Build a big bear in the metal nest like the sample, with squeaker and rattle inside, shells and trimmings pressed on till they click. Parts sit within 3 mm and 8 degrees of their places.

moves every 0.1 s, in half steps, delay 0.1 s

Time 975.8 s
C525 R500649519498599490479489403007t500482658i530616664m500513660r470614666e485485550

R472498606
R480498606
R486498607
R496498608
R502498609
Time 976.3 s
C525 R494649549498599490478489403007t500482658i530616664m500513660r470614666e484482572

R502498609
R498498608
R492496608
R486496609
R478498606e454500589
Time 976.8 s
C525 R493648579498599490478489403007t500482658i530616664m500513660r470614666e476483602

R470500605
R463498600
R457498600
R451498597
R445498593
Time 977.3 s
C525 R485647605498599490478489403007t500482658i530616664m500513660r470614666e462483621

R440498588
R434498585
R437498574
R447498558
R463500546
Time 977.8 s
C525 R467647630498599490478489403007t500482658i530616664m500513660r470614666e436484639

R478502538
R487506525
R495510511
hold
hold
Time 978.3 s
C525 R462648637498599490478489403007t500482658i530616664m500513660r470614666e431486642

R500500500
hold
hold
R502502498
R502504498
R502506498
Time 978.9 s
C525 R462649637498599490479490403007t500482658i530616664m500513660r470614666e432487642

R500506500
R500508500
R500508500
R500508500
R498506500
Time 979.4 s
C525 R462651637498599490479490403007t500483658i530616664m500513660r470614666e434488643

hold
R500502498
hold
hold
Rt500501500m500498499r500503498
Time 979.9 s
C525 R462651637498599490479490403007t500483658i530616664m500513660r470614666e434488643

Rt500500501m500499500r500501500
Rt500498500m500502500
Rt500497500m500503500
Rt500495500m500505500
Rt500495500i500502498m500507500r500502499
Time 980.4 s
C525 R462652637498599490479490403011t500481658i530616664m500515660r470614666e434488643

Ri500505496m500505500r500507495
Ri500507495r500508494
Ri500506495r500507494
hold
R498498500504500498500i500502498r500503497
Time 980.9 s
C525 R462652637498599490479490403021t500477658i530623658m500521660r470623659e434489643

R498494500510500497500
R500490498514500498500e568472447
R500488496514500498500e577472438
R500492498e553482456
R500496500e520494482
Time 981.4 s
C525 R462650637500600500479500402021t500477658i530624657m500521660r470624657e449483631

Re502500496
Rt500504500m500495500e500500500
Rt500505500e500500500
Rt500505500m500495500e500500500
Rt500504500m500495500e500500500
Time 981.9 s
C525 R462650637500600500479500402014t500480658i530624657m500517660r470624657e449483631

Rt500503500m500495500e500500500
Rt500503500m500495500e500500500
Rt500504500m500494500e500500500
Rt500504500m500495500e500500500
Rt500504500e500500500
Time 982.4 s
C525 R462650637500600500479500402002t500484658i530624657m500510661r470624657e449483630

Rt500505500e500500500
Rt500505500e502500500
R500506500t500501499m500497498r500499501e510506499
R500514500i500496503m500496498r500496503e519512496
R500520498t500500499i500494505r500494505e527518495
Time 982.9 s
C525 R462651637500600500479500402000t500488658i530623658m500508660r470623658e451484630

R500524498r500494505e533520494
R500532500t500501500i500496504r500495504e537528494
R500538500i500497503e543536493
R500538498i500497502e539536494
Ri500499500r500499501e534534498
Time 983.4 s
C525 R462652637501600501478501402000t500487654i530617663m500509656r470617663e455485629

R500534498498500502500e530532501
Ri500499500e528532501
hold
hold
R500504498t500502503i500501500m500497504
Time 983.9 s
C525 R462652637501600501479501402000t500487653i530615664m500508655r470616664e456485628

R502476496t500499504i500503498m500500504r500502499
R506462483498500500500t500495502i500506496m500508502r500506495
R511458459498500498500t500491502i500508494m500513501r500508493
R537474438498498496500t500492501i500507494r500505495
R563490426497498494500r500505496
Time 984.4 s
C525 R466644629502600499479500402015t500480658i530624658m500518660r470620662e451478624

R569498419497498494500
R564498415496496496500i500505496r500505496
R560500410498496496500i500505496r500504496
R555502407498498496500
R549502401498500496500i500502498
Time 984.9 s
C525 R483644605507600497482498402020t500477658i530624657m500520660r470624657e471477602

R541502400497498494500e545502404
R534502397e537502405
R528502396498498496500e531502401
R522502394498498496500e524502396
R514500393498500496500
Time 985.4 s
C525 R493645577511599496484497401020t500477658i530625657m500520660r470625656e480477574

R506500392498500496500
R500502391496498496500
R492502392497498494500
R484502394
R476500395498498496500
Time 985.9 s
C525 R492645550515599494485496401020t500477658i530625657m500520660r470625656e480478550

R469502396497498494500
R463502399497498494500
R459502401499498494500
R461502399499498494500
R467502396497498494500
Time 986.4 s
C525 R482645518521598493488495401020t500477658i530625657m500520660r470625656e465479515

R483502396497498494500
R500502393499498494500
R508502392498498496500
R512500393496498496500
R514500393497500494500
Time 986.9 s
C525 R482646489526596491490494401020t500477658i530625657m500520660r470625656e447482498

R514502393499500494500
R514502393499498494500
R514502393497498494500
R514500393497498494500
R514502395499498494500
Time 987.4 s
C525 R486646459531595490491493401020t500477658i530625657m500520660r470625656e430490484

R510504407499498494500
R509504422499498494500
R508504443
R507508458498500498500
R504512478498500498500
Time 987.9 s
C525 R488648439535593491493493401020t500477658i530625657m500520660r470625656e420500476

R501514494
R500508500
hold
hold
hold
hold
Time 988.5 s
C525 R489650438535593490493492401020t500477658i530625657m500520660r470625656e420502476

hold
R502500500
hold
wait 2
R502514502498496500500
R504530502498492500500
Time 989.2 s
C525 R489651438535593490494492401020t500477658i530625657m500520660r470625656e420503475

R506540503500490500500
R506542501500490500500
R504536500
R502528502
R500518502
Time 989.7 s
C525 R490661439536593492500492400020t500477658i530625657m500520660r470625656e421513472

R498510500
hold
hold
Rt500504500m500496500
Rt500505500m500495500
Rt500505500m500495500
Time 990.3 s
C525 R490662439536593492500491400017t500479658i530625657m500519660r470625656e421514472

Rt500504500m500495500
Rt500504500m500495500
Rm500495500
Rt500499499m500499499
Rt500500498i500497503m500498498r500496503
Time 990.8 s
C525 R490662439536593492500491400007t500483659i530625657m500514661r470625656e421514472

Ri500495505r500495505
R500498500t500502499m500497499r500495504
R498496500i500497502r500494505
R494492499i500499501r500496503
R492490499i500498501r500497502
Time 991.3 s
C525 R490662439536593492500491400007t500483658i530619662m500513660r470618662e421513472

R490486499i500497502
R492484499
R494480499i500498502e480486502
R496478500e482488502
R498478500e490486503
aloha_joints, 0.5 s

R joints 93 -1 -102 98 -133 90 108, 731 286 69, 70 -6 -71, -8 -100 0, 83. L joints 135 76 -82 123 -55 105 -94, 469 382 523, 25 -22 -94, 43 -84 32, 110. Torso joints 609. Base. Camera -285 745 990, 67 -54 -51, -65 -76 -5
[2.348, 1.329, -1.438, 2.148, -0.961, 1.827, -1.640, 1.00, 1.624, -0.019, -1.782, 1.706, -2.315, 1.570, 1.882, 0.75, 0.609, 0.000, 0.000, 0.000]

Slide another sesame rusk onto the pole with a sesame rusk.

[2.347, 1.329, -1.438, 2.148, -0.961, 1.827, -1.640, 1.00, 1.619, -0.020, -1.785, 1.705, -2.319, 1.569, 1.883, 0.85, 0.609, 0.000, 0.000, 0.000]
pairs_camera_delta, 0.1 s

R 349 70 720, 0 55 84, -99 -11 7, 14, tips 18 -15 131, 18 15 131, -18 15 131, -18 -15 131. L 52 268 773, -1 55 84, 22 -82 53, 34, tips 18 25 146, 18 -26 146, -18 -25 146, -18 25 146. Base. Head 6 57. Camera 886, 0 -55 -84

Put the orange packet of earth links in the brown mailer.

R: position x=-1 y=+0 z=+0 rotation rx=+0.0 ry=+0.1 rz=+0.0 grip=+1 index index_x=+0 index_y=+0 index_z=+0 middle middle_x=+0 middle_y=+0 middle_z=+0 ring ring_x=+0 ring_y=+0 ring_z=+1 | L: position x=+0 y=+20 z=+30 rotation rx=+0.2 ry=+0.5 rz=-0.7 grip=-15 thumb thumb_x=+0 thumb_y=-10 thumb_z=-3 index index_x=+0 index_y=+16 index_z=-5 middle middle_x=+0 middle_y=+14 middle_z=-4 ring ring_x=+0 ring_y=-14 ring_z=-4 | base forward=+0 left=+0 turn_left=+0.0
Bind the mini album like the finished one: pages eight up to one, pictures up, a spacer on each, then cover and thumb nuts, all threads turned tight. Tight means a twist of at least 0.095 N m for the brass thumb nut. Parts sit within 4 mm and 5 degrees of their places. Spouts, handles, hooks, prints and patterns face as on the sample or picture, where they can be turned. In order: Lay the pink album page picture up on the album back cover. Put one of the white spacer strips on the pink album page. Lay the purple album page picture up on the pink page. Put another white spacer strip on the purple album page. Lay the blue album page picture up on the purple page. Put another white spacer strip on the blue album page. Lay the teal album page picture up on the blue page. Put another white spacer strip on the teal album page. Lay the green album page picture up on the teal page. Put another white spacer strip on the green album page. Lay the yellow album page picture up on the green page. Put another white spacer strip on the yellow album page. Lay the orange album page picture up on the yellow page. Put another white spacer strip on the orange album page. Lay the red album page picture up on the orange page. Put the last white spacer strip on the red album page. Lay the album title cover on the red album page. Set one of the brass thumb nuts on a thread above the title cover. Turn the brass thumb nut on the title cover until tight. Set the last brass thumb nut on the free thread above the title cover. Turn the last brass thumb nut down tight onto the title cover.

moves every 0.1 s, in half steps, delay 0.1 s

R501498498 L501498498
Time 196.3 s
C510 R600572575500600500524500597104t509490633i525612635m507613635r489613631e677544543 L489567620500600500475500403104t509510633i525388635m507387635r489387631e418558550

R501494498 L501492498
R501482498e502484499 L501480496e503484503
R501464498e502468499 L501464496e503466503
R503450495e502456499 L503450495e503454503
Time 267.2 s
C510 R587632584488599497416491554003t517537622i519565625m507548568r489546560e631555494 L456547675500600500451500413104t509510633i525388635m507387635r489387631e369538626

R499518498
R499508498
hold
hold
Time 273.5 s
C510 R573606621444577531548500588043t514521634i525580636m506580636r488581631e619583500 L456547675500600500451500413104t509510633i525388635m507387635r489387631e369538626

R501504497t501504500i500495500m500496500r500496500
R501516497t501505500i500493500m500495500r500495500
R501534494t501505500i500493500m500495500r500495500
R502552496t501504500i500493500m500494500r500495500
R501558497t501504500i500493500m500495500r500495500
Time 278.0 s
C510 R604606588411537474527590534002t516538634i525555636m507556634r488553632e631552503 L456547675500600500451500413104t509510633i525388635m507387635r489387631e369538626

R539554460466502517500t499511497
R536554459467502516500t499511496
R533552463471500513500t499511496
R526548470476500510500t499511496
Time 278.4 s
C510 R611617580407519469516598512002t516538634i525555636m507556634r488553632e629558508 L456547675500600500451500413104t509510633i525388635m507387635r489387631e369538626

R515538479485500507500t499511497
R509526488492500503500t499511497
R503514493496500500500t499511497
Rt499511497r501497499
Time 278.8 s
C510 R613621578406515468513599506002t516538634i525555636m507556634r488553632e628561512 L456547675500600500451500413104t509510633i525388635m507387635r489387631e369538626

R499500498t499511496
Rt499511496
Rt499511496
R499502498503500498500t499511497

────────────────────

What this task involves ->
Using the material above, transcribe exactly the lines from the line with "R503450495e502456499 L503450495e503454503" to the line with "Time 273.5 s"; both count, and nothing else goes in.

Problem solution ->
R503450495e502456499 L503450495e503454503
Time 267.2 s
C510 R587632584488599497416491554003t517537622i519565625m507548568r489546560e631555494 L456547675500600500451500413104t509510633i525388635m507387635r489387631e369538626

R499518498
R499508498
hold
hold
Time 273.5 s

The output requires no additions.